Credit Jeevan Farthing

Review: Mr Singh’s India

By Jeevan Farthing

This unassuming eatery may be the dark horse of the West End’s thriving Indian restaurant scene.

A birthday-related curry was in order. Alas, this was week 11 in semester two – a period largely characterised by burgeoning eye bags and stress-induced insomnia – so we craved somewhere safe, solid and stable. Mister Singh’s seemed the perfect fit, adequately local and seemingly unremarkable, so off we went: an 11-strong assemblage of varying degrees of overdressed first-year flatmates supporting a local business. A mediocre undertaking, surely.

Well, not quite. Mister Singh’s had other ideas, utterly surpassing the lull of mediocrity we supposedly yearned for. More than just the meal is encapsulated, epitomised, defined even. No, Mister Singh’s is an experience. An evening of entertainment and exquisite cuisine is guaranteed, with exemplary service and excellent prices to boot.

Upon entering, we were welcomed by a modest sprinkling of families and friends all seemingly content with life, culminating in all-round-fantastic vibes. One cannot fail to notice Mister Singh’s branding, because it is ubiquitous: the chairs, the business cards, the plates, oh! It’s meticulous, divine, and frankly worthy of a marketing industry tycoon.
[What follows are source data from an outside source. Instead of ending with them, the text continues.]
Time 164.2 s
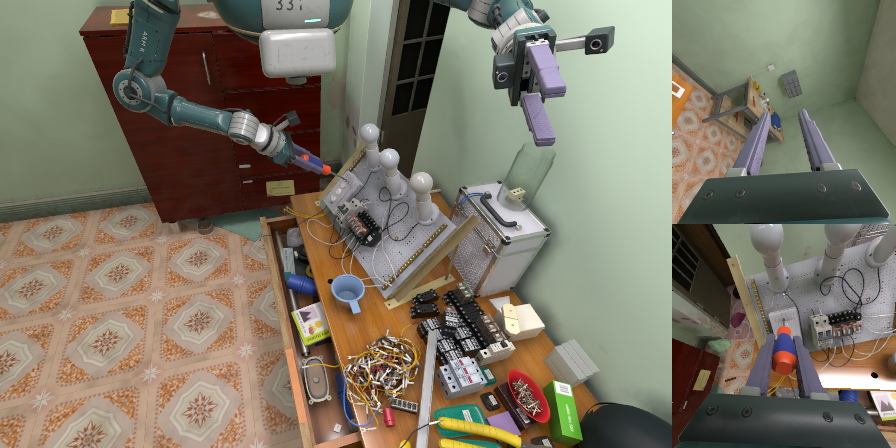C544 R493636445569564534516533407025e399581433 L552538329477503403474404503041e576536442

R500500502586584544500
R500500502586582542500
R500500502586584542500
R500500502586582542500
And yet Mister Singh’s will never be anything but a Glaswegian treat: hyper-local and proudly so.

It’s an eclectic mix of visitors to Mister Singh’s. Locals are the bedrock of their custom, but a trip downstairs to the bathroom revealed photographs of Billy Connolly, Sean Connery and Bill Clinton. However, everyone – celebrity status or not – is treated like royalty. An eponymous Mr Singh (this is an authentic family business, so the immediate question  – was this the Mr Singh – was not actually answerable), greeted us and got to know us. He was genuinely interested in the happenings of our lives, and insisted that he would build upon his work with the NHS to reach out to Glasgow’s student population. Whether our contribution to society can be equated to that of doctors and nurses is certainly debatable, but it emphasised the real sense of pride and community underpinning the restaurant’s values.

There were 11 of us, so it required a quadruple check for Mr Singh to have our drinks order memorised, but there was a beauty in the chaos of it all. Poppadoms and dips (the mango chutney was, of course, the standout) were swiftly delivered to our table without us even asking, but we devoured them. The main menu was subsequently explained in-depth, with recognition from Mr Singh that our group boasted a sizeable proportion of veggies. This was no problem: non-meat options are in abundance, and extend to most dishes on the menu.

Settling for a malidar, a saag-based curry, the risk of garlic overload was contemplated but not actualised. The balance was perfect, and it was beautifully creamy. To supplement our individual choices, Mr Singh also gave us a staff dish based on chickpeas and a plethora of Indian vegetables. Our satisfaction was checked on several times, while the birthday boy himself was afforded a celebratory ice cream and the subsequent eruption of restaurant-wide singing.

Upon departure I was very much bloated, but I almost wanted to be. I was feeling fuller with every step taken on Sauchiehall Street, peak heaviness culminating at least an hour after devouring, but that was fine. Portions at Mister Singh’s are very, very large, but it attests to their generosity, if anything. They didn’t have to provide us with a framed photo, allowing us to treasure the experience, but they did. Mister Singh’s go above and beyond in the sweetest, most unassuming ways. No, their venue isn’t especially instagrammable, but an authentic souvenir beats a filtered snapshot any day.

Mother India may well be the established curry house of the West End – indeed, it is somewhere myself and fellow Finnieston residents frequent when in need of a crisis-induced catch-up. It’s polished, it’s reliable, and it’s an acceptable level of pricey. But it just doesn’t have the rough-and ready-charm, or the personal pizazz, of this humble eatery awkwardly sandwiched between the manky motorway of Anderston and the gorgeous greenery of Kelvingrove Park.

It’s only one curry house that, even as our flat splinters off into several different residences, has managed to become an indefinite facet of our birthday bonanzas. The eponymous Mister Singh deserves recognition as a national treasure.